Ich fragte ihn, ob er sich an Elisabeth Costello, den Roman von J. M. Coetzee, erinnerte. Am Ende des Buches will die gealterte Autorin die Grenze zur anderen Seite passieren. Um das tun zu können, muss sie jedoch eine Erklärung abgeben. Und sie schreibt, dass sie Sekretärin des Unsichtbaren sei, eine von vielen Sekretären im Laufe der Jahrhunderte. Sie schreibe nur auf, was sie höre, so genau sie es vermöge. Das sei ihr Beruf: Texte nach Diktat zu schreiben.

Und ich höre Bruno, sage ich. Schon als ich noch ein Kind war und daran dachte, wie er tot im Schnee von Stalingrad lag, redete er zu mir. Und als ich erfuhr, dass er nicht tot war, redete er noch mehr. Er ist jedoch zu weit weg, als dass ich seine Worte vernehmen könnte. Das Einzige, was ich höre, ist seine Stimme, eine Stimme, von der ich mich nicht abwenden kann. Ich muss näher an sie heran, obwohl ich nicht weiß, wie.

Lech fragte, warum gerade Brunos Stimme so zwingend war. Vielleicht geht es um ein Wiedererkennen, sagte ich, so wie man sich von gewissen Menschen angezogen fühlt, auch von gewissen Büchern, gewissen Bildern und gewisser Musik. Man erkennt etwas aus der eigenen tiefsten Tiefe wieder, etwas, was den Boden für all das bildet, was man ist.

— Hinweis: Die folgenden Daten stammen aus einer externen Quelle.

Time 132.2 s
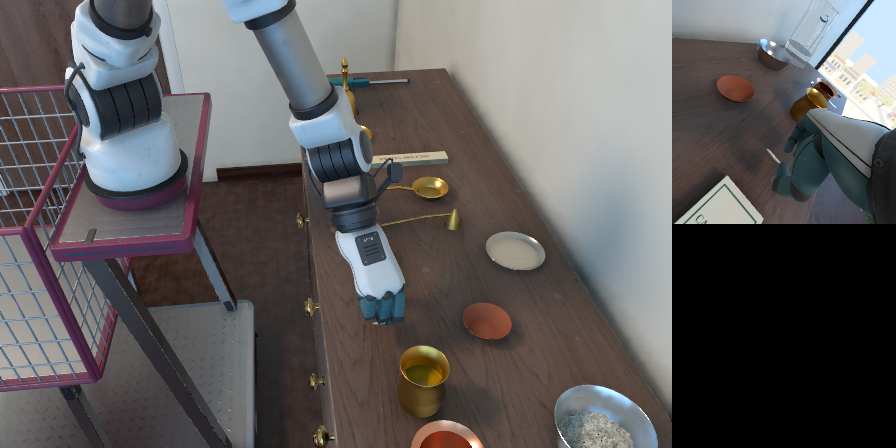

Lech sagte, er glaube zu verstehen. Dann erzählte er eine Geschichte, an die er sich ausgerechnet jetzt erinnerte, aus einem Grund, den er nicht begriff. Bevor wir uns begegnet waren, hatte er eine Zeit lang in Österlen gewohnt. Dort hatte er einen langen Spaziergang unternommen, als er an einer umzäunten Wiese vorbeigekommen war, auf der es überall Maulwurfshügel gab. Ein Mann mit Sportmütze war gerade beim Reparieren des Zauns. Als Lech mit ihm sprach, erzählte der Mann, dass er neugeborene Maulwurfjunge in der Hand gehalten hatte. Dass sie nackt und blind waren und nicht größer als eine Puffbohne, hatte ihm nichts ausgemacht. Aber, dass sie zitterten. Auch als er sie weggelegt hatte, war das Zittern in seiner Hand verblieben.